Parmaklarının ucundaki parıltıyı gördüğünde umutla ağlamaya başladı. Yaşamının özü olan tüm büyüyü kendinden ona aktarırken şifa için, onu kendisine bağışlamaları için bildiği tüm tanrılara dua ediyor ve bir yandan da hıçkırıyordu.
Gözyaşları prensin yanaklarına dökülürken büyüsü aktı, aktı ve aktı...
Saniyeler dakikalara, dakikalarsa korku dolu kötücül düşüncelere dönüşüp giderken Morrigan kendi ömrünün de tükenmeye başladığını hissediyordu.
Eamon onun kalbiydi, onsuz ne yapardı? Pusulası, ışığı...
Hıçkırıkları uzamaya ve acı dolu, kulakları sağır edecek çığlıklara dönüşmeye başlamıştı.
Onun yüzündendi.
Eğer o olmasaydı, prens buralara kadar gelmezdi ve hala nefes alıyor oldu. Onun yüzünden, güçsüz bir şekilde bu lanet yere ayak basmıştı ve yine onun yüzünden...
Yanlış seçimi yapmıştı. Hepsi, o uğursuz karanlık büyüyü ve bu meşakkatli yolu seçtiği içindi. Bayılmadan önce kendi isyankâr büyüsünün o karanlığa dolanıp bedeninden taştığını çok iyi anımsıyordu.
O yapmıştı. Eamon'ın katili kendisiydi.
Şiddetli bir titreme bütün bedenini ele geçirirken bu düşünce ona paslı bir bıçak gibi saplanmıştı ve olduğu yerde dönüyor, onu yavaş yavaş parçalıyordu.

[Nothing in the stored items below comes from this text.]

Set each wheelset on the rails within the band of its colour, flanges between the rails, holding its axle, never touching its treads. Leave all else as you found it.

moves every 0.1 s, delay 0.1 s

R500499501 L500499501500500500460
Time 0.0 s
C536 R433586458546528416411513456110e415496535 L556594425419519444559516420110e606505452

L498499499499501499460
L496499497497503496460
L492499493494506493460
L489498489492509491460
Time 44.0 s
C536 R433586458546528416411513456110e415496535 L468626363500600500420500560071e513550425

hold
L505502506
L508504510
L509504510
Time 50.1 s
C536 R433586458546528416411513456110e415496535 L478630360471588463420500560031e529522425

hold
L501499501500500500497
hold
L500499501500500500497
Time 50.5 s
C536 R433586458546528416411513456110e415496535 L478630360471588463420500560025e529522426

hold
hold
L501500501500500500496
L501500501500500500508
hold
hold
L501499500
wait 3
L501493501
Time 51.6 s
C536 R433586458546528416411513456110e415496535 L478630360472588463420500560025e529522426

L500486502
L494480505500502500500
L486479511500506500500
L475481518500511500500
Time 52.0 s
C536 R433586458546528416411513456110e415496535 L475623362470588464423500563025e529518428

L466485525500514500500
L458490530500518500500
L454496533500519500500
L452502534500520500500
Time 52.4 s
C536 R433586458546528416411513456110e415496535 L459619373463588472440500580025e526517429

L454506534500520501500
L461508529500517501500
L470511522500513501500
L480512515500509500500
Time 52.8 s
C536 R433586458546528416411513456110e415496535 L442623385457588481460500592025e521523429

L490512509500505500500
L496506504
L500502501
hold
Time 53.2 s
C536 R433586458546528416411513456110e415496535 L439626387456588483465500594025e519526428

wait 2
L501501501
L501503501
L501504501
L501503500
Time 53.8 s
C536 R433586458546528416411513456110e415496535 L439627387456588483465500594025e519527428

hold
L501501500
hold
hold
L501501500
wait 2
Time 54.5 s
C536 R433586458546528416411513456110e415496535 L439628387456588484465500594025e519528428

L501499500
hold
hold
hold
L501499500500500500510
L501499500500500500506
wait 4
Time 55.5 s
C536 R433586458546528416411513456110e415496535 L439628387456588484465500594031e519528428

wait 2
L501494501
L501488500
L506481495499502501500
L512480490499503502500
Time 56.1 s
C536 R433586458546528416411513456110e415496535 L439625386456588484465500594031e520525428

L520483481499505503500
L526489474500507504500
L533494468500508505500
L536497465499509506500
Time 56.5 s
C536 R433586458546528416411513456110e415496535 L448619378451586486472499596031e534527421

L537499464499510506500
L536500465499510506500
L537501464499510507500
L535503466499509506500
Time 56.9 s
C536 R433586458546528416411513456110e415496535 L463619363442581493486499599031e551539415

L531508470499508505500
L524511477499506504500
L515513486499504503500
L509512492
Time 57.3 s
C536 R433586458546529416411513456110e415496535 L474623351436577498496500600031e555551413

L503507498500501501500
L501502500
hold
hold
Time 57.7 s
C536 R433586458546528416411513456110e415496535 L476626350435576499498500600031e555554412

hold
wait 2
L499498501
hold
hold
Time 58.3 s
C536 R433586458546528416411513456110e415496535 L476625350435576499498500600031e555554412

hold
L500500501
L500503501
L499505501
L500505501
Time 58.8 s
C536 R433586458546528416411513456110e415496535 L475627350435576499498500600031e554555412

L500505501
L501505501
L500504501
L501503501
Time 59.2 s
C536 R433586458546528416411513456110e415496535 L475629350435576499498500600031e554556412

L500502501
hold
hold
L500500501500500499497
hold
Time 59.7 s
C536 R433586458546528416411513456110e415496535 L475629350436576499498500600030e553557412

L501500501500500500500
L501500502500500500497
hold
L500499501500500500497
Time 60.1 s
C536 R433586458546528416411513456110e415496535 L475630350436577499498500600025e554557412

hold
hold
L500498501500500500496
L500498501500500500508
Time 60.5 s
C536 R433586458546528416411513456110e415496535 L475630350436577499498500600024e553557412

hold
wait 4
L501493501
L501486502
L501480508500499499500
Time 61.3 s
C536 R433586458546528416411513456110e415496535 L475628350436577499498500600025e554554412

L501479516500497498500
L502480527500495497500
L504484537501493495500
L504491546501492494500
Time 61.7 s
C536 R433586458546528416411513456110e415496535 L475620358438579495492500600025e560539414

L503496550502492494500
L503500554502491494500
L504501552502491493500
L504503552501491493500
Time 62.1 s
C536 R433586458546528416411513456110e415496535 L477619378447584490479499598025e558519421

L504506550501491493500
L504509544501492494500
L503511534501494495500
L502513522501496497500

O neden yaşıyordu o halde?
Bir elini nefes almakta zorlandığı boğazına götürdü. Öksürükleri boğazını parçalarken diğer elinin tırnakları tenine saplanmaya başladı. Kontrol edemiyordu.
Tam o anda, her şeyin bittiğini düşündüğü anda, parmaklarının altındaki göğsün yavaşça inip kalkmaya başladığını hissetti. Hıçkırıkları umutlu iç çekişlere dönüşürken kulağını bir kez daha o güçlü, sıcak bedene yasladı.
Gümbürdemeye başlayan kalbin sesi karşısında iç çekişleri mutlu kahkahalara dönüşmüştü. Hem nefes alamamacasına ağlıyor hem de çılgın gibi kahkaha atıyordu.
"Eamon? Buradayım, aşkım. Beni duyuyor musun? Hadi, bak bana." Gözyaşlarının etkisiyle sesi çatlamıştı.
Kısa bir süre hiçbir şey olmadı.
Tam bir kez daha şansını denemek üzereydi ki Eamon gözlerini açarak ona baktı ve "Bana ilk defa öyle seslendin, prenses. Bunun için illa ölmem mi gerekiyordu yani?" diye çıkıştı.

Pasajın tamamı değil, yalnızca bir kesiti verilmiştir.